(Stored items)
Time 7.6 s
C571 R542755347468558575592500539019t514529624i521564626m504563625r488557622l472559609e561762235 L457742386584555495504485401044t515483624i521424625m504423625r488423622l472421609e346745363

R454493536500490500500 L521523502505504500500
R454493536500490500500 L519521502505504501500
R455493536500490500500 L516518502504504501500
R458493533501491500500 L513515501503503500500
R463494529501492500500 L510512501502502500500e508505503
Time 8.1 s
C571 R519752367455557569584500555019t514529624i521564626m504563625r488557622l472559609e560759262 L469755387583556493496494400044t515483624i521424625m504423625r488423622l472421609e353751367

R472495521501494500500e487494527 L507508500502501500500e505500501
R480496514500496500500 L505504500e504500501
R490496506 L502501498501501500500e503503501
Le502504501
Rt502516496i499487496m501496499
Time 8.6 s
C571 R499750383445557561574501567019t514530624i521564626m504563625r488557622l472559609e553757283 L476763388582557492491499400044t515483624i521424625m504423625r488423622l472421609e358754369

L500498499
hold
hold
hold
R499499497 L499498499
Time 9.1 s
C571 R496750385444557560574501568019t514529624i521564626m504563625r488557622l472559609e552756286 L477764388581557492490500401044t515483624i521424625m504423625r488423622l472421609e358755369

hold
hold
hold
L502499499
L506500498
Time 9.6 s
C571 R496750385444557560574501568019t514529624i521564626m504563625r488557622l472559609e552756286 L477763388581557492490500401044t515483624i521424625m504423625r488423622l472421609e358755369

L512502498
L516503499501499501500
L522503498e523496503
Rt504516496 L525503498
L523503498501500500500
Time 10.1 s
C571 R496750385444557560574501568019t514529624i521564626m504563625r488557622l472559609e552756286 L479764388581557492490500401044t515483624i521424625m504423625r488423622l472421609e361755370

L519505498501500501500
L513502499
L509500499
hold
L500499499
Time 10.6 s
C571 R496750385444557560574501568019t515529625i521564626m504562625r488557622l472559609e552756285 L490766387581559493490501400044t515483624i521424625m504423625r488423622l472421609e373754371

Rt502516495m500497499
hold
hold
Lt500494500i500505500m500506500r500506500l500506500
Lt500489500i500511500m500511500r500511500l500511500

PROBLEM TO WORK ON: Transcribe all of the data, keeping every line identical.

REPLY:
Time 7.6 s
C571 R542755347468558575592500539019t514529624i521564626m504563625r488557622l472559609e561762235 L457742386584555495504485401044t515483624i521424625m504423625r488423622l472421609e346745363

R454493536500490500500 L521523502505504500500
R454493536500490500500 L519521502505504501500
R455493536500490500500 L516518502504504501500
R458493533501491500500 L513515501503503500500
R463494529501492500500 L510512501502502500500e508505503
Time 8.1 s
C571 R519752367455557569584500555019t514529624i521564626m504563625r488557622l472559609e560759262 L469755387583556493496494400044t515483624i521424625m504423625r488423622l472421609e353751367

R472495521501494500500e487494527 L507508500502501500500e505500501
R480496514500496500500 L505504500e504500501
R490496506 L502501498501501500500e503503501
Le502504501
Rt502516496i499487496m501496499
Time 8.6 s
C571 R499750383445557561574501567019t514530624i521564626m504563625r488557622l472559609e553757283 L476763388582557492491499400044t515483624i521424625m504423625r488423622l472421609e358754369

L500498499
hold
hold
hold
R499499497 L499498499
Time 9.1 s
C571 R496750385444557560574501568019t514529624i521564626m504563625r488557622l472559609e552756286 L477764388581557492490500401044t515483624i521424625m504423625r488423622l472421609e358755369

hold
hold
hold
L502499499
L506500498
Time 9.6 s
C571 R496750385444557560574501568019t514529624i521564626m504563625r488557622l472559609e552756286 L477763388581557492490500401044t515483624i521424625m504423625r488423622l472421609e358755369

L512502498
L516503499501499501500
L522503498e523496503
Rt504516496 L525503498
L523503498501500500500
Time 10.1 s
C571 R496750385444557560574501568019t514529624i521564626m504563625r488557622l472559609e552756286 L479764388581557492490500401044t515483624i521424625m504423625r488423622l472421609e361755370

L519505498501500501500
L513502499
L509500499
hold
L500499499
Time 10.6 s
C571 R496750385444557560574501568019t515529625i521564626m504562625r488557622l472559609e552756285 L490766387581559493490501400044t515483624i521424625m504423625r488423622l472421609e373754371

Rt502516495m500497499
hold
hold
Lt500494500i500505500m500506500r500506500l500506500
Lt500489500i500511500m500511500r500511500l500511500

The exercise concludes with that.